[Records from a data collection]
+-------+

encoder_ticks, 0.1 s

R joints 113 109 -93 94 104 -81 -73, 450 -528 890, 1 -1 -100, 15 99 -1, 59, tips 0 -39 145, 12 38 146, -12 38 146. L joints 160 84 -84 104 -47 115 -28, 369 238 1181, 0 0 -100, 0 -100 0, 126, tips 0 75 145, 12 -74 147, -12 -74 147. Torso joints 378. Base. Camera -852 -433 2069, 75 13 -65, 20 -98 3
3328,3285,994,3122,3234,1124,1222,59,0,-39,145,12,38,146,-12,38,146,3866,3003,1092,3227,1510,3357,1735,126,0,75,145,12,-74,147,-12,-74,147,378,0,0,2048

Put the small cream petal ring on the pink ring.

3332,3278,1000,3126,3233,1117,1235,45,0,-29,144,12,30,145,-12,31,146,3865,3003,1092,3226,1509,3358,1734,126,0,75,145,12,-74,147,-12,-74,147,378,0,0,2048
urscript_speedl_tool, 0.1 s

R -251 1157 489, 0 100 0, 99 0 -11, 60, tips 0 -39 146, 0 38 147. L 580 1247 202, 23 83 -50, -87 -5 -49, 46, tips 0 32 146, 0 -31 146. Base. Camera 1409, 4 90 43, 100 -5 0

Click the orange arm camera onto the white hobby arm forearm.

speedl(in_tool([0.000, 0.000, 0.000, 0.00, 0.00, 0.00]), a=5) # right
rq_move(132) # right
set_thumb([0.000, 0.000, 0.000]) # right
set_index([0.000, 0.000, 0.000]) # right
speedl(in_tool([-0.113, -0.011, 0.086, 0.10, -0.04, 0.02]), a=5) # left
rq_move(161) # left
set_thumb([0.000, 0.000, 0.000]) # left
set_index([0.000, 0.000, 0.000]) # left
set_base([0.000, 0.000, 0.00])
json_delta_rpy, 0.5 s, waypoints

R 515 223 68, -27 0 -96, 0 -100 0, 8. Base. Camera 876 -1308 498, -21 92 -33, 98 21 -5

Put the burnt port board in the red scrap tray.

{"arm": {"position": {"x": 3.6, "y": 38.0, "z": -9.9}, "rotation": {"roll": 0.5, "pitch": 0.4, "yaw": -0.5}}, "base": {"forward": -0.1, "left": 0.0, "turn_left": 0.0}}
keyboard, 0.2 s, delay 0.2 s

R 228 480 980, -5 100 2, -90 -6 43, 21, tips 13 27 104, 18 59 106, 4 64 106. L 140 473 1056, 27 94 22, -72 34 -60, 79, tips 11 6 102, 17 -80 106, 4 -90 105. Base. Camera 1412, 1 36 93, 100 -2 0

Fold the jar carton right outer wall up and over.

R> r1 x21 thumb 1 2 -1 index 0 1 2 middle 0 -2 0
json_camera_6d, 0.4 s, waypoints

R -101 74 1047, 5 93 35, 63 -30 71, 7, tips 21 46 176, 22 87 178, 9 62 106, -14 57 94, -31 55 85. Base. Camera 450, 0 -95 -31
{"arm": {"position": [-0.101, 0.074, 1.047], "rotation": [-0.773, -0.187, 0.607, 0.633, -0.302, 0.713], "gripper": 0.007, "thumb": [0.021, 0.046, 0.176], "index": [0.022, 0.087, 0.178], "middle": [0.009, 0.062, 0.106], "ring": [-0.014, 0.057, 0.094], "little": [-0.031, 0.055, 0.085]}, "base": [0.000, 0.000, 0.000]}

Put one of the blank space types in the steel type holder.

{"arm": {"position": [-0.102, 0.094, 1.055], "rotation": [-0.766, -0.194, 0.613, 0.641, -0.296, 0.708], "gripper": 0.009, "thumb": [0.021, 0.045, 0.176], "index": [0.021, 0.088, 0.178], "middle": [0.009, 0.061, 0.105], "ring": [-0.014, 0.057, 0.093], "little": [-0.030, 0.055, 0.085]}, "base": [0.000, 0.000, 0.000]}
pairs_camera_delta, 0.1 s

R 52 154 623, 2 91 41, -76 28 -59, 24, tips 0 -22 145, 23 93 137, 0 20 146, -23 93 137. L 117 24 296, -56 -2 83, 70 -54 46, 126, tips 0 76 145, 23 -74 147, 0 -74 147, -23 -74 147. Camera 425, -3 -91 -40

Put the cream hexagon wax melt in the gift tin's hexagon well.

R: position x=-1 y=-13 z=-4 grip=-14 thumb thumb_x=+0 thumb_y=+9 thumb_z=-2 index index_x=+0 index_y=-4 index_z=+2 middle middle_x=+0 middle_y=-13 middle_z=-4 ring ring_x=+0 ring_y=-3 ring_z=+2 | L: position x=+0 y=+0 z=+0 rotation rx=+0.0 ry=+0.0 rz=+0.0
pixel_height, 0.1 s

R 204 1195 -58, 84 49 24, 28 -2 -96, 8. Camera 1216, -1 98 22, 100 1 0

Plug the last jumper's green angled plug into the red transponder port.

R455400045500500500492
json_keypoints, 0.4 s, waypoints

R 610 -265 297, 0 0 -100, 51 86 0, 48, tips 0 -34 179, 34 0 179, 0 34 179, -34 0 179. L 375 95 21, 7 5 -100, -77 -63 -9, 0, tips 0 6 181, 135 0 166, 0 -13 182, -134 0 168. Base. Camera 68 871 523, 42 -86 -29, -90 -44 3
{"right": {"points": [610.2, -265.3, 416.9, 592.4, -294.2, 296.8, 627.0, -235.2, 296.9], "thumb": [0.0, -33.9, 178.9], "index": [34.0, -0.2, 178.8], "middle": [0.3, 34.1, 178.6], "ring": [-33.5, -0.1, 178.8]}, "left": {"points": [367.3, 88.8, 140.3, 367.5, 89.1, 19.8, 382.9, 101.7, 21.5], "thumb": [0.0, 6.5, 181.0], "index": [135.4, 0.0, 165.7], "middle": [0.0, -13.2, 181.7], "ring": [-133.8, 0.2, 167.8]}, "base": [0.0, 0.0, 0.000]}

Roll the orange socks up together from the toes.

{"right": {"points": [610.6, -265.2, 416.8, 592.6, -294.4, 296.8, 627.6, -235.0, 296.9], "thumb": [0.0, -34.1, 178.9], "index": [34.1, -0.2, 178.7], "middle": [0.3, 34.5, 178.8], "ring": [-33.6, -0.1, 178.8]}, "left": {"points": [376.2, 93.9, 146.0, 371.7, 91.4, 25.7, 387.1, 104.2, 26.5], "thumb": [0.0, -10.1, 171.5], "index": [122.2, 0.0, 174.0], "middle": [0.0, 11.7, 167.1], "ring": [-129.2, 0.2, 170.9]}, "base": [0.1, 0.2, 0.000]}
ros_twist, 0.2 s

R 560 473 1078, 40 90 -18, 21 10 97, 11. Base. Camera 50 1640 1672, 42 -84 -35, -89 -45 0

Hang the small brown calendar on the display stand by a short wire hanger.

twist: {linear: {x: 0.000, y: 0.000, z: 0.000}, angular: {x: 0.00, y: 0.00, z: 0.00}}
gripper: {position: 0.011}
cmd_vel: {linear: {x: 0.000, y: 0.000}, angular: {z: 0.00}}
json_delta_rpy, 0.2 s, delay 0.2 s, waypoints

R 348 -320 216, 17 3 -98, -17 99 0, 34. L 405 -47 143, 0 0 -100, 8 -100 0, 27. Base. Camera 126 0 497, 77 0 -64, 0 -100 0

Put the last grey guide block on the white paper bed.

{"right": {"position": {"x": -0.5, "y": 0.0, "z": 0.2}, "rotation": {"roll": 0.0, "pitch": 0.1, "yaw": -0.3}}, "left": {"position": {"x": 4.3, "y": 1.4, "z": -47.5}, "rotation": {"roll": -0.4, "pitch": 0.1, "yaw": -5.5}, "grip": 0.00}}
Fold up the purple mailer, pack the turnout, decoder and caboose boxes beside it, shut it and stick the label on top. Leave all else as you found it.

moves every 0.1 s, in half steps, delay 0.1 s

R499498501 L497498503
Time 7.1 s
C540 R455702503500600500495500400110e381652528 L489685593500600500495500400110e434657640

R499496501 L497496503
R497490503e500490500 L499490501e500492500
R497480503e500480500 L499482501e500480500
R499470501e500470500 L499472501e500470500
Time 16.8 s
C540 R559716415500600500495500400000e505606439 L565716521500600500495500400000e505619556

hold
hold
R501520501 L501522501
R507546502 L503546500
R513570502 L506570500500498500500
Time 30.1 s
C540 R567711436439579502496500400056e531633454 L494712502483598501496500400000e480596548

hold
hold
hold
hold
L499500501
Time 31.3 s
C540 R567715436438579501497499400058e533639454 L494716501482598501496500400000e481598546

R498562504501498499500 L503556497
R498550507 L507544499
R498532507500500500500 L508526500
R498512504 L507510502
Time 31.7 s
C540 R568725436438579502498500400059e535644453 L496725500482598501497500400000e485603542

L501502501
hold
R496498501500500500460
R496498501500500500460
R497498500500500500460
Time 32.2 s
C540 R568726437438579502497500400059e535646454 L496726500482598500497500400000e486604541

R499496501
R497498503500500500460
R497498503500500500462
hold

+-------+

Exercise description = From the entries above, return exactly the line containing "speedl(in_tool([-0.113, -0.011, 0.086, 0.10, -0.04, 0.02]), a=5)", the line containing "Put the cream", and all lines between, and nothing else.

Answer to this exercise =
speedl(in_tool([-0.113, -0.011, 0.086, 0.10, -0.04, 0.02]), a=5) # left
rq_move(161) # left
set_thumb([0.000, 0.000, 0.000]) # left
set_index([0.000, 0.000, 0.000]) # left
set_base([0.000, 0.000, 0.00])
json_delta_rpy, 0.5 s, waypoints

R 515 223 68, -27 0 -96, 0 -100 0, 8. Base. Camera 876 -1308 498, -21 92 -33, 98 21 -5

Put the burnt port board in the red scrap tray.

{"arm": {"position": {"x": 3.6, "y": 38.0, "z": -9.9}, "rotation": {"roll": 0.5, "pitch": 0.4, "yaw": -0.5}}, "base": {"forward": -0.1, "left": 0.0, "turn_left": 0.0}}
keyboard, 0.2 s, delay 0.2 s

R 228 480 980, -5 100 2, -90 -6 43, 21, tips 13 27 104, 18 59 106, 4 64 106. L 140 473 1056, 27 94 22, -72 34 -60, 79, tips 11 6 102, 17 -80 106, 4 -90 105. Base. Camera 1412, 1 36 93, 100 -2 0

Fold the jar carton right outer wall up and over.

R> r1 x21 thumb 1 2 -1 index 0 1 2 middle 0 -2 0
json_camera_6d, 0.4 s, waypoints

R -101 74 1047, 5 93 35, 63 -30 71, 7, tips 21 46 176, 22 87 178, 9 62 106, -14 57 94, -31 55 85. Base. Camera 450, 0 -95 -31
{"arm": {"position": [-0.101, 0.074, 1.047], "rotation": [-0.773, -0.187, 0.607, 0.633, -0.302, 0.713], "gripper": 0.007, "thumb": [0.021, 0.046, 0.176], "index": [0.022, 0.087, 0.178], "middle": [0.009, 0.062, 0.106], "ring": [-0.014, 0.057, 0.094], "little": [-0.031, 0.055, 0.085]}, "base": [0.000, 0.000, 0.000]}

Put one of the blank space types in the steel type holder.

{"arm": {"position": [-0.102, 0.094, 1.055], "rotation": [-0.766, -0.194, 0.613, 0.641, -0.296, 0.708], "gripper": 0.009, "thumb": [0.021, 0.045, 0.176], "index": [0.021, 0.088, 0.178], "middle": [0.009, 0.061, 0.105], "ring": [-0.014, 0.057, 0.093], "little": [-0.030, 0.055, 0.085]}, "base": [0.000, 0.000, 0.000]}
pairs_camera_delta, 0.1 s

R 52 154 623, 2 91 41, -76 28 -59, 24, tips 0 -22 145, 23 93 137, 0 20 146, -23 93 137. L 117 24 296, -56 -2 83, 70 -54 46, 126, tips 0 76 145, 23 -74 147, 0 -74 147, -23 -74 147. Camera 425, -3 -91 -40

Put the cream hexagon wax melt in the gift tin's hexagon well.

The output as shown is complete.